Kaiser Watch October 6, 2022: Cheering for Bell Tower Endurance has graphics and a good description of Bell Copper's Big Sandy story so I include only a couple here. The question then was financing needed to resume drilling at Big Sandy. On November 15 BCU bit the bullet and announced a private placement to raise up to $3 million by offering 25 million units at $0.12 with a full 2 year warrant at $0.20 whose expiry will be accelerated to 30 days if the stock's VWAP price is $0.40 or higher for 20 consecutive trading days. If it closes in its entirety this would push fully diluted to 204 million shares. This is not an automatic trigger because BCU will have 20 days after it is hit to make it effective.

The potential 50 million share dilution is a disappointment in light of the stock trading in the $0.30-$0.70 range in February through March after announcing that hole BS-3 encountered 287 m of chalcocite mineralization at a hole depth of 1,302 m in the Big Sandy target. The stock had jumped from the $0.20 level because the market interpreted this intersection as confirmation that the truncated top of the Diamond Joe porphyry root 13 km to the southwest across a basin had finally been discovered. Explorers have searched in vain for decades for the missing top because the width of the root and the remnant mineralization indicated a world class scale porphyry deposit. Arizona's basin and range faulting assumed that the top had slid to the east and was lurking somewhere under the gravels of the 13 km wide basin valley through which the Big Sandy River flows. Even Bell Copper under Tim Marsh took a crack at it a decade ago but gave up when the bedrock proved a couple thousand metres deep. The conclusion was that wherever it ended up, it was too deep and expensive to find, and perhaps too deep to mine, even though it had the potential for a copper rich supergene enrichment blanket above the primary copper zone.
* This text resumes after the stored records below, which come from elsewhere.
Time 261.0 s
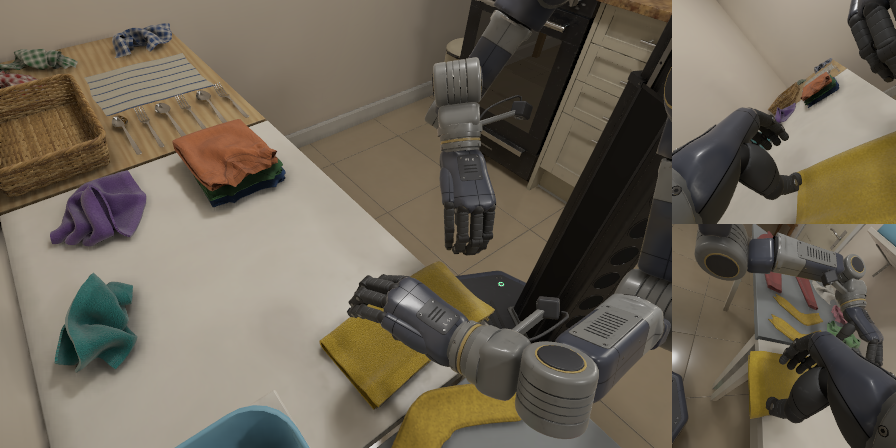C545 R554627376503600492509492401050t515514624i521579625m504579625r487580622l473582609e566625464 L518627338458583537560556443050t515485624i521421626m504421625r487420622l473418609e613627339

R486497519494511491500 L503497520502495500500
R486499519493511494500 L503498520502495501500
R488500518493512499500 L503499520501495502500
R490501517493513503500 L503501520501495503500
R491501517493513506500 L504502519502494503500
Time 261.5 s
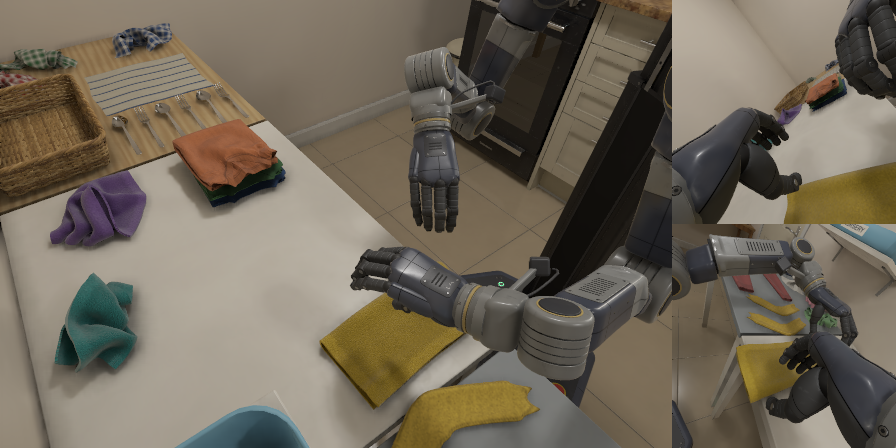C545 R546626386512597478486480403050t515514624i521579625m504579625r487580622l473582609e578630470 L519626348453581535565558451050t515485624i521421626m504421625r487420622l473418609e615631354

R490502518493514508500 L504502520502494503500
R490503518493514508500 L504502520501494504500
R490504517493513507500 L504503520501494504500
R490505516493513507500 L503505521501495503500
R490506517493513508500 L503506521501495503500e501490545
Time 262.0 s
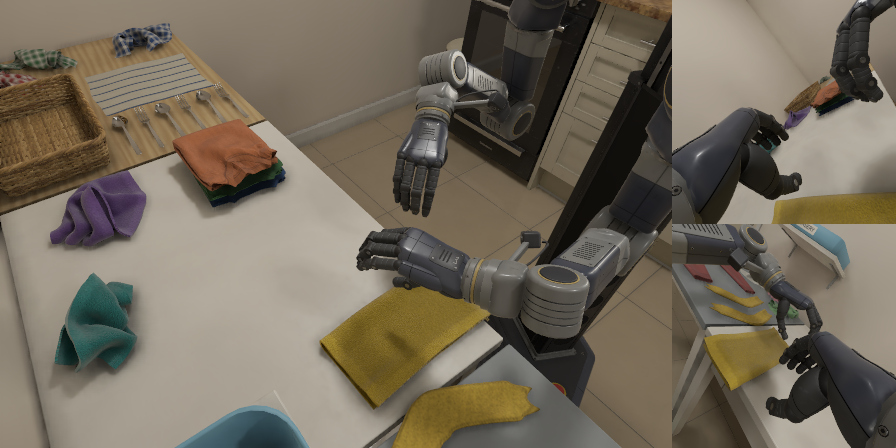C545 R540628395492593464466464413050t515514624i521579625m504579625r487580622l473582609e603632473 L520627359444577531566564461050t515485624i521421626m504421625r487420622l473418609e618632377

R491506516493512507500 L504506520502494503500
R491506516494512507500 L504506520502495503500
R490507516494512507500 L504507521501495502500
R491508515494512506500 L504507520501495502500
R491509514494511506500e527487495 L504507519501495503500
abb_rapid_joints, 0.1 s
Marsh shifted BCU's attention to finding the missing top of the Wheeler Wash porphyry stock farther north which used to be called Kaaba but is now called Perseverance. Robert Friedland's Cordoba Minerals optioned it in 2018 and has yet to find the missing top. Bored with waiting for Cordoba to find the prize and meditating on what the effort was revealing, Marsh decided in 2020 to revisit Diamond Joe. This time he went all the way across the basin, much farther east than he had ever imagined the truncated top could have wandered, and started exploring the range front east of the Big Sandy River. There he observed exotic copper of the kind that forms when groundwater dissolves copper, carries it towards the surface, and precipitates the copper in rocks unrelated to the original porphyry system. This is different from a supergene enrichment blanket which forms when circulating groundwater leaches primary chalcopyrite and drops its copper payload as another sulphide called chalcocite father down. This repetition leaves the upper part of the zone barren but enriches the copper grade of the deeper chalcopyrite zone.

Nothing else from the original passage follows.